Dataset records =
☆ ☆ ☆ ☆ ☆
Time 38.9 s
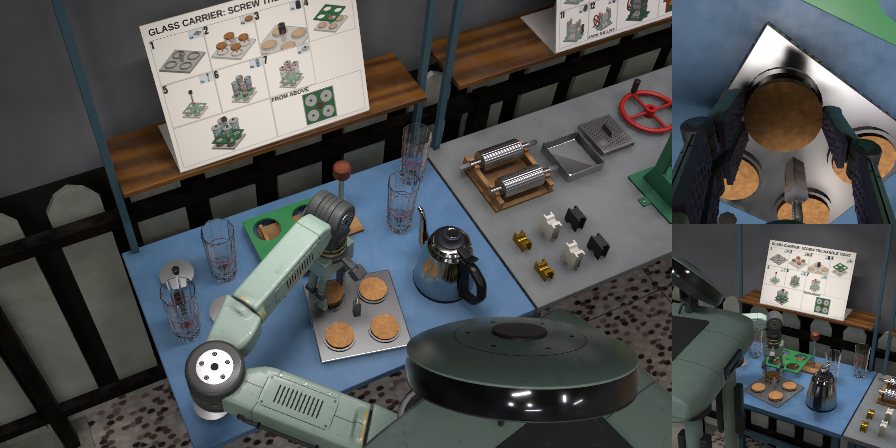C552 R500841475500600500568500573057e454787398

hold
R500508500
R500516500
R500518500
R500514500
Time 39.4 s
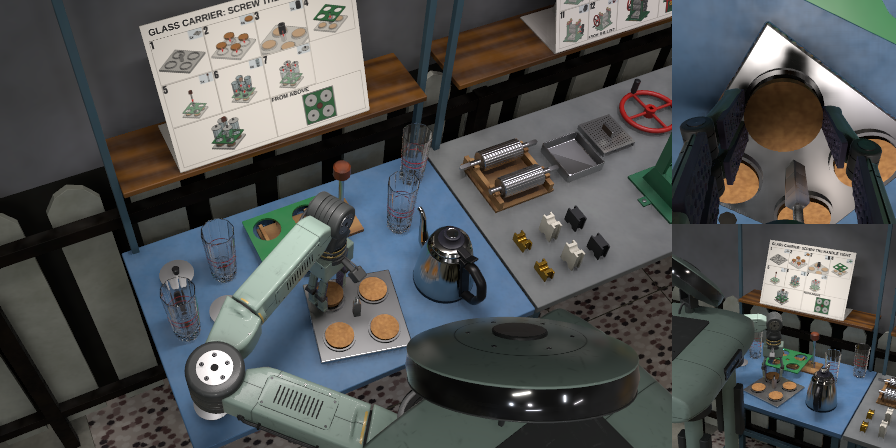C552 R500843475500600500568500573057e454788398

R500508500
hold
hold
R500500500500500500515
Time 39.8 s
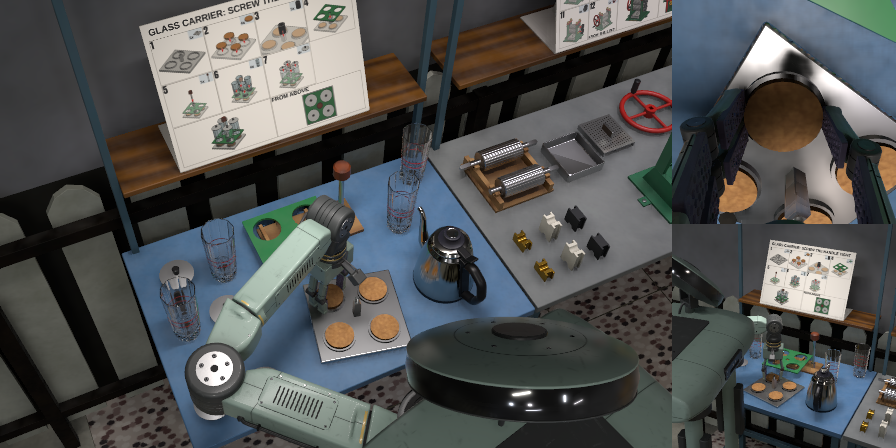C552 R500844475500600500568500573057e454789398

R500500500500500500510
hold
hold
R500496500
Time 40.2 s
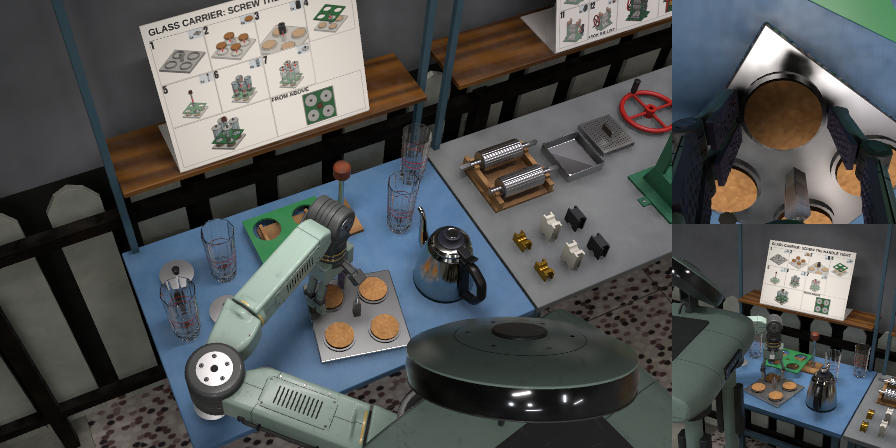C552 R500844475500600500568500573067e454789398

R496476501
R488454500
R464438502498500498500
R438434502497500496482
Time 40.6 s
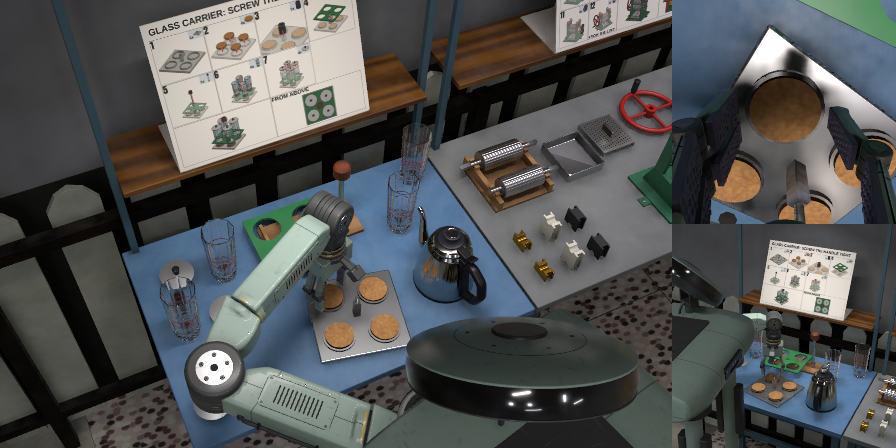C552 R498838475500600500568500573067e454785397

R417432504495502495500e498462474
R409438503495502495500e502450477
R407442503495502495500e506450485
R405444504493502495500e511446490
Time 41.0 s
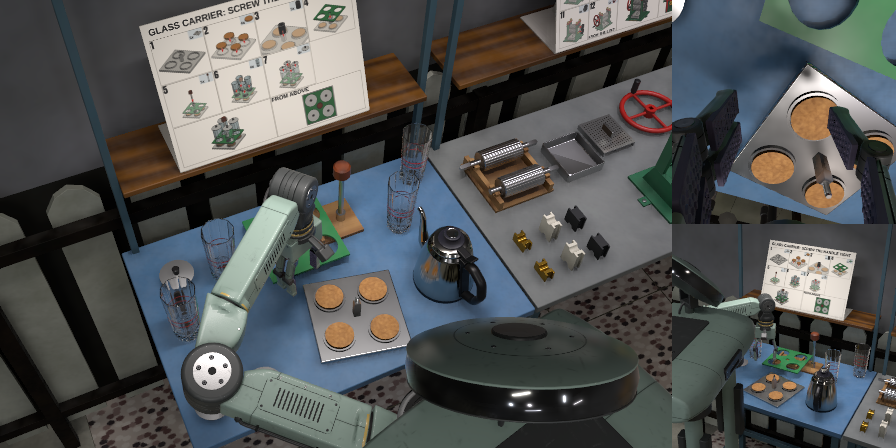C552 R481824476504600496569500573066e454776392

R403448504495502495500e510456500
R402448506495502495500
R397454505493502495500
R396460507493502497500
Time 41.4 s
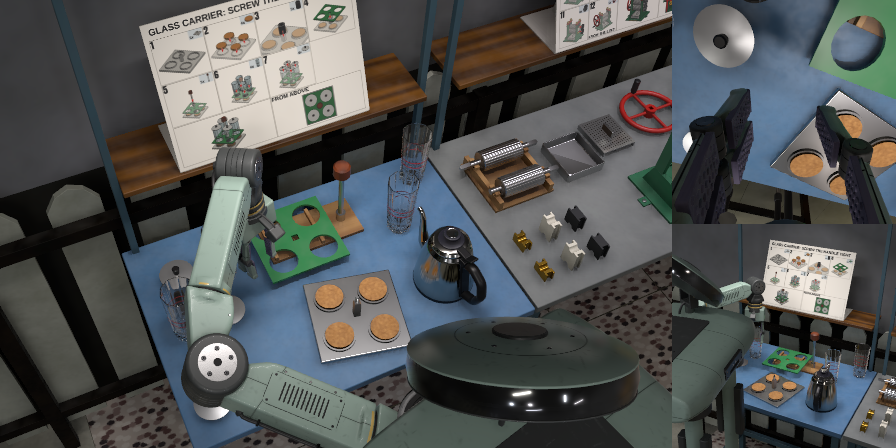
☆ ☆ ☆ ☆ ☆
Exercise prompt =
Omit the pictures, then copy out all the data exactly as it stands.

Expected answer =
Time 38.9 s
C552 R500841475500600500568500573057e454787398

hold
R500508500
R500516500
R500518500
R500514500
Time 39.4 s
C552 R500843475500600500568500573057e454788398

R500508500
hold
hold
R500500500500500500515
Time 39.8 s
C552 R500844475500600500568500573057e454789398

R500500500500500500510
hold
hold
R500496500
Time 40.2 s
C552 R500844475500600500568500573067e454789398

R496476501
R488454500
R464438502498500498500
R438434502497500496482
Time 40.6 s
C552 R498838475500600500568500573067e454785397

R417432504495502495500e498462474
R409438503495502495500e502450477
R407442503495502495500e506450485
R405444504493502495500e511446490
Time 41.0 s
C552 R481824476504600496569500573066e454776392

R403448504495502495500e510456500
R402448506495502495500
R397454505493502495500
R396460507493502497500
Time 41.4 s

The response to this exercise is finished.